他走上两步把这钱塞在清瘦男子手里,咳咳两声也有些不好意思,“这事儿我们算是犯下了,也是我们不对,但是钱只有这么多了——你先拿着把人稳住,回头我们想办法找人,行不?”
“你们能找着?”清瘦男子接过钱,点头道:“若是能找到,第一桩事儿就算了了——但是第二桩,你们把我们兄弟在那大街上打了,这可得说道说道吧?”
“这事我们错了,你们说吧,怎么着都行!”闻达站了出来,朝着清瘦男子鞠了一躬,又对那被打的泼皮赔罪:“对不住了,是打是罚您看着办,我绝不还手!”
“打骂什么的可是不敢!”那男子这回哼了一声:“我们别的不敢,就是想和几位较量一下!本事不济,但是那没胆的事儿却是不敢做,兄弟被打了不吱声,今后我们怎地在这片地混啊,也没的丢了大哥的面子——来吧,我们比划比划!”
听那言语刺人,知道这男子气愤难消,乔木果当时也走上前来团团行得一礼,说道:“今儿我等无状,行事胡涂,实是抱愧得紧,这里向各位赔罪…再要动手,那却是万万不能的了。”
这清瘦男子也不回礼,也不开口,只是那圆脸青年在后面装作不知,冷冷道:“江湖上的事,我兄弟再也没面目理会啦,今后由着旁人在我们头上拉屎拉尿,只用手抹了便是,只要几位不要再来寻事,我们总可以安安稳稳的过这下半辈子。”
被他这一通抢白,那闻达乔木果更是说不出话来,脸上微红默不作声,僵了一阵,又耐着性子道:“我们,我们这便去找人,别耽搁了…”
“慢着!”当即那清瘦男子喝道:“那寻人的事儿我们自己来做,劳不得您费心…这口气我们咽不下去,还求三位再予赐教!”
乔木果看至尊宝躲在后面闷不做声,只能全靠自己,于是想了想,叹道:“我们今儿事情做得不对,情愿受罚受打,在较量是万万不能的,此事我们宁愿认输!”
清瘦男子笑了一笑,道:“即是如此,那你们便留在咸阳,照顾陈大爷三月的起居饮食,也算是赎罪。”

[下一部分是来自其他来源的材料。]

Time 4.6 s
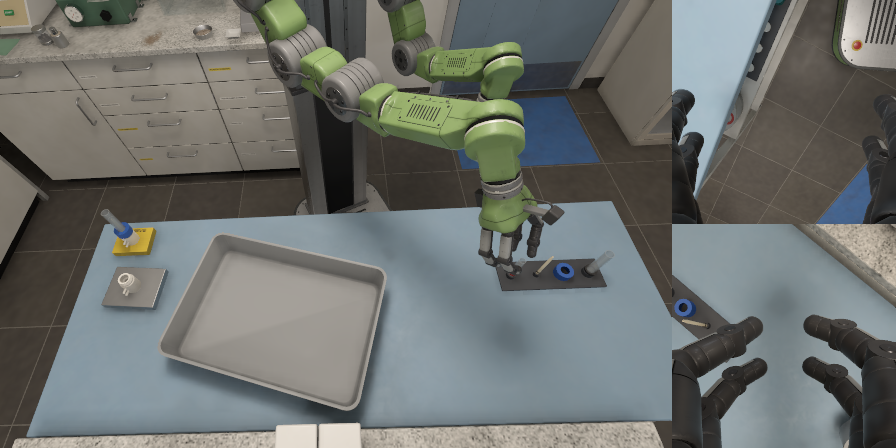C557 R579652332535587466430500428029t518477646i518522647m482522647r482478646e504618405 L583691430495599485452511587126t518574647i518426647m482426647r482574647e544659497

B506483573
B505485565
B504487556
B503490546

那不依不饶的任谁也不舒服,加上三人原本也有事儿耽搁不起,那乔木果听话顿时怒气上冲,心道:“我们法门花家给你们面子,已给得十足,又已赔罪认输,还待怎的?”当下便道:“我们如今有事,可不能留在咸阳,别说三月,就是三日也耗不起,这便要雇船而去。”
圆脸青年大声道:“我们不允,你看谁敢雇船与你!走?哼哼,若不过招,我看你们能走到哪去!”
顿时便有那身后一群乞儿泼皮笑做了一团…
乔木果闻达至此已束手无策,他看那身后至尊宝依旧低头不语,于是便转身拉了拉他,低声道:“宝哥,刚刚你说一切有你,没事的——现在可好!你看怎么办吧?”
这一动静,那清瘦男子、圆脸青年也看着了,当即就一声冷笑:“哟,这还有一位没动手的啊!想着,这便是你们准备出手比划的么?来、来、来,到中间来!”
说着朝后挥挥手叫人让出个老大的空地,清瘦男子走到中间,转头喝道:“来吧!”
没想到至尊宝还没出口就变作了这么个局面,顿时那乔木果闻达都有些懵了,结果看他真两步准备走上去,还急着拉了一把——谁料至尊宝哈哈一笑,甩手便走了上去,口中道:
“无妨无妨,他小子跟我过招?你们还真是看得起他了,和我过招的胆子,我借他十个胆子,你让他试试?!”
那声音不大,可也真真传到了每个人的耳里,顿时便一群人都闹腾了起来,张牙舞爪的叫嚷、吵闹、喝骂…还有几个扬着手便想冲过来的,就连那清瘦男子也变了脸色,怒道:
“你说甚?”
“哟!得瑟了是吧?”至尊宝边说边就把头抬了起来,然后缓缓揭过斗笠扔在地上,骂道:“没看出来!你俩能耐现在大了,都能抽我了是吧?行,今儿我就站这里等你俩动手,我要躲一躲就是你儿子——秧鸡麻杆,你俩他妈的谁来?!”
六年时光,任谁也变化不少,包括至尊宝也是从少年到青年改变了许多,可是他那声喊却是多年没人叫过了——清瘦的秧鸡、圆脸的麻杆看着他,先是一愣,接着脸上泛起了股难以名状的激动,口中大叫:
“大哥!”
两人齐齐冲了过来,左右熊抱这至尊宝,淌着泪珠抽着鼻子,一个劲儿的叫嚷:“大哥!真是大哥!真是大哥!大哥啊,你终于回来了!我们可想死你了!”